PURPOSE: To assess usefulness of commonly available lumbar puncture needle for diagnostic purpose of peripheral lung mass lesion.Increasing cases of lung cancer in developing countries demand rapid, reliable and economically viable diagnostic method.

METHODS: Over a period of 12 months at the Respiratory Clinic, 105 patients having clinically and radiologically suspicious malignant lung mass were enrolled in this study. Patients with pneumothorax, bleeding disorders, unstable respiratory or cardiovascular system were excluded so were pediatric age group and un-co-operative patients. All 105 patients had the lesion in the outer 1\3 of lung field on PA and lateral chest roentgenogram. Patients were subjected for chest sonography to locate the lesion and TTNA(Trans Thoracic Needle Aspiration) performed with 21gauge lumbar puncture needle under sonographic guidance after detailed explanation and consent for the procedure.

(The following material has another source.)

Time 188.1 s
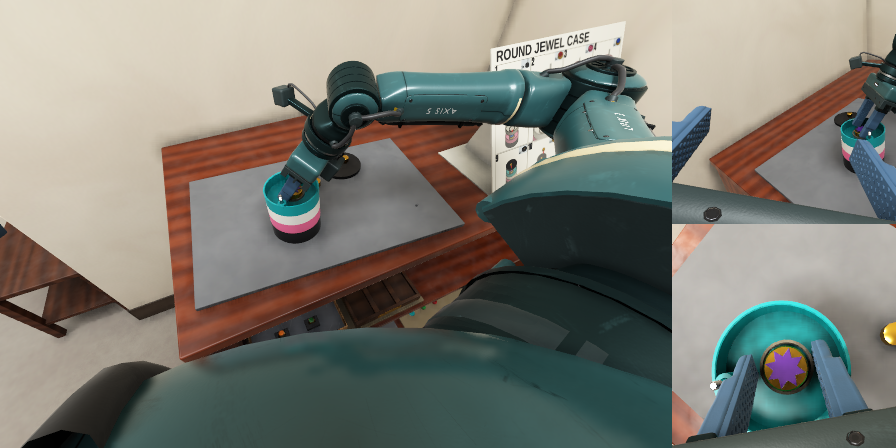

RESULTS: Out of 105 patients, 42(40%) had mass size more than 5cm where as 63(60%) had mass size less than 5cm. About zonal distribution, 52(49.5%), 37(35.23%) and 16(15.27%) patients had mass in upper, middle and lower zones respectively. TTNA smears of 97(92.38%) patients reported as satisfactory and 8(7.62%) were not satisfactory. Out of these 97 patients, 85(87.62%) had carcinoma of lung, 11(11.35%) had inflammatory condition, 1(1.03%) had pleural malignancy. In these 85 patients, 71(83.52%) had a conclusive pathological diagnosis and 14(16.48%) were diagnosed as having malignancy but further typing was not possible. Among these 71 subjects, 39(54.93%) had squamous cell carcinoma, 21(29.57%)adenocarcinoma, 8(11.27%)small cell carcinoma and 3(4.23%)large cell carcinoma.Tissue specific diagnostic yield of procedure for malignant lesion was 67.61%. 5 patients suffered complications of the procedure - 2 small pneumothorax and 3 had trivial haemoptysis not needing extra intervention. No procedure related mortality observed.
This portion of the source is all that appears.